María. Den Namen habe ich mir ausgesucht. Ein bisschen Angst habe ich schon, dass ich am Ende diejenige sein werde, die ihn vergisst. Kurz nach der Landung in Cali wird dieser Name für die nächsten Tage meine neue Identität sein. Ich werde das Handy ausschalten und mich allein auf mein Gedächtnis und mein kleines Notizbuch verlassen müssen, um zu dokumentieren, was ich in den nächsten Tagen erleben werde. Auch die neuen Namen meiner Mitreisenden werde ich mir merken müssen. Ich betrachtete sie, während ich geradezu obsessiv die Decknamen im Geiste wiederhole. Schließlich will nicht ich diejenige sein, die den Plan zum Scheitern bringt.
Im Zick-Zack-Kurs zur ELN
Bei unserer Ankunft werden wir von einer freundlich lächelnden Frau empfangen. Sie und ihr Begleiter stellen sich vor. Ganz sicher ist sie ebenso wenig Yaneth wie ich Maria, aber das Lächeln und eine Umarmung schaffen Vertrauen, so als wäre sie eine Verwandte, vielleicht eine Tante. Die Gruppe macht sich in einem Lieferwagen auf den Weg durch die Straßen von Cali, durchquert mehrere Stadtviertel. Bei jedem erzählt Yaneth etwas über die regionalen Speisen und Getränke der Region. Die Zeit rast, und es bleibt nicht einmal Zeit für einen gemeinsamen Kaffee. Nach einer halben Stunde verabschieden sich Yaneth und der Fahrer und ein anderer Mann setzt sich ans Steuer. Die nächsten paar Stunden fahren wir kreuz und quer, bleiben unaufhörlich in Bewegung. Ich versuche nachzuvollziehen, wohin wir fahren, betrachte die Straßenschilder. Die Karte hatte ich bereits tags zuvor studiert. Ich wusste nur, dass wir Richtung Pazifik reisen würden. Nach einigen hundert Kilometern erreichen wir eine kleine Ortschaft, fahren hinein, passieren einige Häuserblocks. Ich bin froh, dass ich nicht gefrühstückt habe, von den vielen Kurven ist mir etwas schwindelig, und eine mehrstündige Bootsfahrt steht uns noch bevor. Eine junge Frau mit einer gepiercten Augenbraue scheint unsere Reiseleiterin zu sein. Sie fragt uns, ob wir Saft wollen oder Joghurt oder irgendetwas anderes zu essen. Nein danke, wir sind alle versorgt. Wir steigen in ein Boot mit Holzbänken. Wir sind zu viele und haben zu viel Gepäck. Viele Wasserflaschen in einer Tasche, etwas Obst und neue Menschen, die uns anlächeln. Selten habe ich mich so verloren und seltsamerweise auch so sicher gefühlt. Ich muss niemanden irgendetwas fragen, sondern einfach die Anweisungen befolgen und mich unterordnen.

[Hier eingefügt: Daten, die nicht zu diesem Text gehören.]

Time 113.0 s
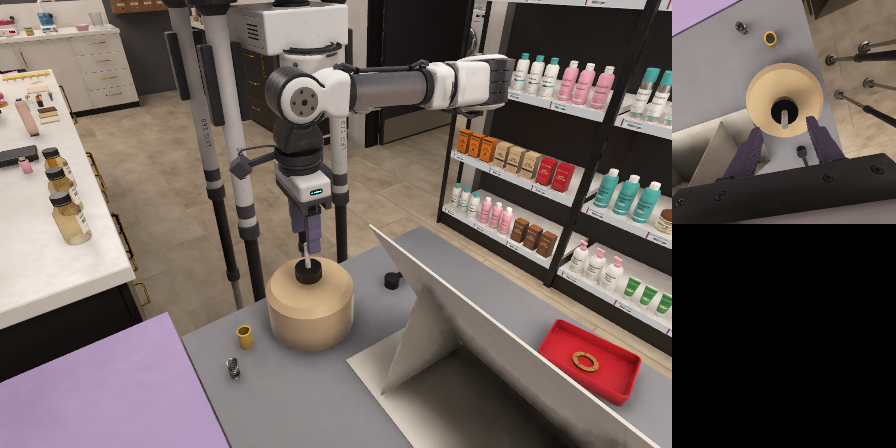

Der Wind bläst mir kräftig ins Gesicht und verwuschelt mein Haar. Immer wenn das Boot auf dem Fluss San Juan Fahrt aufnimmt, ist es, als würden wir über eine unbefestigte Straße rumpeln. Die Luftfeuchtigkeit legt sich auf meine Haut, um uns herum dichte Vegetation. Der Fluss führt der Jahreszeit entsprechend sehr viel Wasser. An den Ufern und neben uns im Boot Schwarze und Indígenas. Weiße gibt es keine außer uns: Dass wir nicht von hier sind, ist uns von weitem anzusehen. Nun tauchen die ersten Pfahlhütten in der Uferlandschaft auf. Wir passieren Kanus und Boote, die von Kindern, Männern, Frauen und alten Menschen gesteuert werden. Viele haben einen Hund dabei. Ich schaffe es nicht, den Blick von dem abzuwenden, was um mich herum geschieht, bis das gleichmäßige Schwanken des Bootes mich in den Schlaf wiegt. Wir haben unser Ziel erreicht, das heißt, fast. Zusammen mit uns steigen noch weitere Personen aus dem Boot. Ein fast gespenstisch anmutendes Dorf empfängt uns. Da wir etwa zur Mittagszeit ankommen, vermute ich, dass die Bewohner*innen gerade beim Essen sind oder eine Siesta halten, um der großen Hitze zu entkommen.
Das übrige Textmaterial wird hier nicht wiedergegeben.